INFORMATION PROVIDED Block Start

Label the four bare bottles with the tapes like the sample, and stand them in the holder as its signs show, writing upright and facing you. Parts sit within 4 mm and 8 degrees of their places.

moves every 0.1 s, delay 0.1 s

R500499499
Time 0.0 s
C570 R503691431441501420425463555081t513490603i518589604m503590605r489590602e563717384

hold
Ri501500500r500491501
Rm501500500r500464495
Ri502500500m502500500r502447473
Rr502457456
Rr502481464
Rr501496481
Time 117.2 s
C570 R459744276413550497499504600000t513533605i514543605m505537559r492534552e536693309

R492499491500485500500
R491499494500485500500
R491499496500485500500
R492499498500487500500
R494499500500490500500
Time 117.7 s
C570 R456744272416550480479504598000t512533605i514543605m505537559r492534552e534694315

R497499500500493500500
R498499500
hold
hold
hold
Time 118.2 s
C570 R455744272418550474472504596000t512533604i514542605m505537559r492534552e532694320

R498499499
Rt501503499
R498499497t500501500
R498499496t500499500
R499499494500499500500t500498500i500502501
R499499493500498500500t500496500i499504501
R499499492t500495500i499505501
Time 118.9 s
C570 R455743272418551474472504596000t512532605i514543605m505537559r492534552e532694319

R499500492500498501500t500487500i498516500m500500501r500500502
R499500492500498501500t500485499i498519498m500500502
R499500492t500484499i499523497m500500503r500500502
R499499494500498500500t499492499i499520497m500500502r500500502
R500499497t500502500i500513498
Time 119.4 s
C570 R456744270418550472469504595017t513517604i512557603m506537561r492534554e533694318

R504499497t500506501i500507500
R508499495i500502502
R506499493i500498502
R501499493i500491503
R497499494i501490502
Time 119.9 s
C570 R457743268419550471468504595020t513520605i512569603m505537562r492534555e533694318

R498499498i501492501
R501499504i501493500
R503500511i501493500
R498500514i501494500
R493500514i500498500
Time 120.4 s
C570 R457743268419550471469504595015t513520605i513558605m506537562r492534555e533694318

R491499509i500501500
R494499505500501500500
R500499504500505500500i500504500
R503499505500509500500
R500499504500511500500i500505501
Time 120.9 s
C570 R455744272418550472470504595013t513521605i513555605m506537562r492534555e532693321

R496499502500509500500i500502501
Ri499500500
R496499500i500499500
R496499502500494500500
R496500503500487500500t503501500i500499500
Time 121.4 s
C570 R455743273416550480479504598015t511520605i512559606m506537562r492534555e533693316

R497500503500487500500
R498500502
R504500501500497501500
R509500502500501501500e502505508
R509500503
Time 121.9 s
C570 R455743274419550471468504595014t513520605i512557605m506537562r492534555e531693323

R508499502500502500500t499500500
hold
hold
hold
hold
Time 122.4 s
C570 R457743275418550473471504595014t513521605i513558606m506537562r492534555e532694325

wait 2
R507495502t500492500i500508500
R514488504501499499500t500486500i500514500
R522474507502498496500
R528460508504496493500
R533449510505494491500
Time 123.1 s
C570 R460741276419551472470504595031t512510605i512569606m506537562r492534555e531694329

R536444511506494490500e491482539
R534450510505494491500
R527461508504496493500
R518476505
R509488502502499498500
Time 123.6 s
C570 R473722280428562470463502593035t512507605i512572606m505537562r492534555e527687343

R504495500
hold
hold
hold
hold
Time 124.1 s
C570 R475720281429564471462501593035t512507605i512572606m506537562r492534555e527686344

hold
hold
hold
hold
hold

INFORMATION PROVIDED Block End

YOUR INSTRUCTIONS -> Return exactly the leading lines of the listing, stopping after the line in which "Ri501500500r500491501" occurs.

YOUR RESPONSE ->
Label the four bare bottles with the tapes like the sample, and stand them in the holder as its signs show, writing upright and facing you. Parts sit within 4 mm and 8 degrees of their places.

moves every 0.1 s, delay 0.1 s

R500499499
Time 0.0 s
C570 R503691431441501420425463555081t513490603i518589604m503590605r489590602e563717384

hold
Ri501500500r500491501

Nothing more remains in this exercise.